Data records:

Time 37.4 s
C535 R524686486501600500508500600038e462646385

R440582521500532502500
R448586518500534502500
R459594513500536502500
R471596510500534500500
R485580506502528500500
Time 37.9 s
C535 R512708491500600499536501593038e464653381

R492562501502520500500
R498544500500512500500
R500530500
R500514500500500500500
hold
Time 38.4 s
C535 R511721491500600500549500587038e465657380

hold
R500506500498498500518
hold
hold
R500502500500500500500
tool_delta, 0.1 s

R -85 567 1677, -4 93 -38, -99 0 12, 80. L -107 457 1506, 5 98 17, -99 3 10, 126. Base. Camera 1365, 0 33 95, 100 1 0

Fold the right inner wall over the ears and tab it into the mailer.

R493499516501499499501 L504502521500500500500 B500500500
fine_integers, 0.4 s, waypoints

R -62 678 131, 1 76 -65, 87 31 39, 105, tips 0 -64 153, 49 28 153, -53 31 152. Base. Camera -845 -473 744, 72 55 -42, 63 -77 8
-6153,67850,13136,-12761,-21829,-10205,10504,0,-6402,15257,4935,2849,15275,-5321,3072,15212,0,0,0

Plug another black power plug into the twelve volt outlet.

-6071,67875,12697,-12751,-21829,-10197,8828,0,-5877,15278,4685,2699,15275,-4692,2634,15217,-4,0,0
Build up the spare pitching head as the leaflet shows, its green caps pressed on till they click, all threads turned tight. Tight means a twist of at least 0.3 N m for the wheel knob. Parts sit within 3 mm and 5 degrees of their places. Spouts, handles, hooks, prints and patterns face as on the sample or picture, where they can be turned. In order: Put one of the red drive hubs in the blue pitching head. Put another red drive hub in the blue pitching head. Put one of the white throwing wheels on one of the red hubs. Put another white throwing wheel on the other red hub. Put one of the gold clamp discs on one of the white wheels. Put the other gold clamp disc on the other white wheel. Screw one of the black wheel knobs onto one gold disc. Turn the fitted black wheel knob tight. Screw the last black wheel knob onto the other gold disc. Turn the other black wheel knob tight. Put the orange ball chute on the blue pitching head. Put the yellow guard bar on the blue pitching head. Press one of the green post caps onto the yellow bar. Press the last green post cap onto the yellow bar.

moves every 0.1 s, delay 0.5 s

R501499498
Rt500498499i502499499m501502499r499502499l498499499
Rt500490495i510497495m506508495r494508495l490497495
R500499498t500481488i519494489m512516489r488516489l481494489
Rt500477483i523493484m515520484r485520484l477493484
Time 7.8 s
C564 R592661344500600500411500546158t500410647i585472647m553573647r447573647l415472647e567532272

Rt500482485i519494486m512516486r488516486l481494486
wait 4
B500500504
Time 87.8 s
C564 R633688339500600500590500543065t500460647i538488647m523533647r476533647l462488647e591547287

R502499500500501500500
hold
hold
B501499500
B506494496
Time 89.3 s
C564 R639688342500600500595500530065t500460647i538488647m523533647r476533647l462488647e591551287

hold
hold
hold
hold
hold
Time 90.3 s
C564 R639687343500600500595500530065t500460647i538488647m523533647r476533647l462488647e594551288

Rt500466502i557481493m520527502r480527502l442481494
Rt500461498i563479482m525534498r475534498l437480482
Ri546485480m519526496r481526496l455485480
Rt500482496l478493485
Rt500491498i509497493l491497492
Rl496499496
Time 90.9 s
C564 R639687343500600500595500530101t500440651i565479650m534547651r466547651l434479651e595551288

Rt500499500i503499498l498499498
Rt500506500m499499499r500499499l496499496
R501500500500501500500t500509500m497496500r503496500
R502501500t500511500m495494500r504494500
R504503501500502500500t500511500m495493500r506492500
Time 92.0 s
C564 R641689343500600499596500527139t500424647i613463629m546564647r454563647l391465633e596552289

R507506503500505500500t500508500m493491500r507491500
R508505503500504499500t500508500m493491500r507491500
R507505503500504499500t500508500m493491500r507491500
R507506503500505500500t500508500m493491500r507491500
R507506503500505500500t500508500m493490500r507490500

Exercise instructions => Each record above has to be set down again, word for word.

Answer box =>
Time 37.4 s
C535 R524686486501600500508500600038e462646385

R440582521500532502500
R448586518500534502500
R459594513500536502500
R471596510500534500500
R485580506502528500500
Time 37.9 s
C535 R512708491500600499536501593038e464653381

R492562501502520500500
R498544500500512500500
R500530500
R500514500500500500500
hold
Time 38.4 s
C535 R511721491500600500549500587038e465657380

hold
R500506500498498500518
hold
hold
R500502500500500500500
tool_delta, 0.1 s

R -85 567 1677, -4 93 -38, -99 0 12, 80. L -107 457 1506, 5 98 17, -99 3 10, 126. Base. Camera 1365, 0 33 95, 100 1 0

Fold the right inner wall over the ears and tab it into the mailer.

R493499516501499499501 L504502521500500500500 B500500500
fine_integers, 0.4 s, waypoints

R -62 678 131, 1 76 -65, 87 31 39, 105, tips 0 -64 153, 49 28 153, -53 31 152. Base. Camera -845 -473 744, 72 55 -42, 63 -77 8
-6153,67850,13136,-12761,-21829,-10205,10504,0,-6402,15257,4935,2849,15275,-5321,3072,15212,0,0,0

Plug another black power plug into the twelve volt outlet.

-6071,67875,12697,-12751,-21829,-10197,8828,0,-5877,15278,4685,2699,15275,-4692,2634,15217,-4,0,0
Build up the spare pitching head as the leaflet shows, its green caps pressed on till they click, all threads turned tight. Tight means a twist of at least 0.3 N m for the wheel knob. Parts sit within 3 mm and 5 degrees of their places. Spouts, handles, hooks, prints and patterns face as on the sample or picture, where they can be turned. In order: Put one of the red drive hubs in the blue pitching head. Put another red drive hub in the blue pitching head. Put one of the white throwing wheels on one of the red hubs. Put another white throwing wheel on the other red hub. Put one of the gold clamp discs on one of the white wheels. Put the other gold clamp disc on the other white wheel. Screw one of the black wheel knobs onto one gold disc. Turn the fitted black wheel knob tight. Screw the last black wheel knob onto the other gold disc. Turn the other black wheel knob tight. Put the orange ball chute on the blue pitching head. Put the yellow guard bar on the blue pitching head. Press one of the green post caps onto the yellow bar. Press the last green post cap onto the yellow bar.

moves every 0.1 s, delay 0.5 s

R501499498
Rt500498499i502499499m501502499r499502499l498499499
Rt500490495i510497495m506508495r494508495l490497495
R500499498t500481488i519494489m512516489r488516489l481494489
Rt500477483i523493484m515520484r485520484l477493484
Time 7.8 s
C564 R592661344500600500411500546158t500410647i585472647m553573647r447573647l415472647e567532272

Rt500482485i519494486m512516486r488516486l481494486
wait 4
B500500504
Time 87.8 s
C564 R633688339500600500590500543065t500460647i538488647m523533647r476533647l462488647e591547287

R502499500500501500500
hold
hold
B501499500
B506494496
Time 89.3 s
C564 R639688342500600500595500530065t500460647i538488647m523533647r476533647l462488647e591551287

hold
hold
hold
hold
hold
Time 90.3 s
C564 R639687343500600500595500530065t500460647i538488647m523533647r476533647l462488647e594551288

Rt500466502i557481493m520527502r480527502l442481494
Rt500461498i563479482m525534498r475534498l437480482
Ri546485480m519526496r481526496l455485480
Rt500482496l478493485
Rt500491498i509497493l491497492
Rl496499496
Time 90.9 s
C564 R639687343500600500595500530101t500440651i565479650m534547651r466547651l434479651e595551288

Rt500499500i503499498l498499498
Rt500506500m499499499r500499499l496499496
R501500500500501500500t500509500m497496500r503496500
R502501500t500511500m495494500r504494500
R504503501500502500500t500511500m495493500r506492500
Time 92.0 s
C564 R641689343500600499596500527139t500424647i613463629m546564647r454563647l391465633e596552289

R507506503500505500500t500508500m493491500r507491500
R508505503500504499500t500508500m493491500r507491500
R507505503500504499500t500508500m493491500r507491500
R507506503500505500500t500508500m493491500r507491500
R507506503500505500500t500508500m493490500r507490500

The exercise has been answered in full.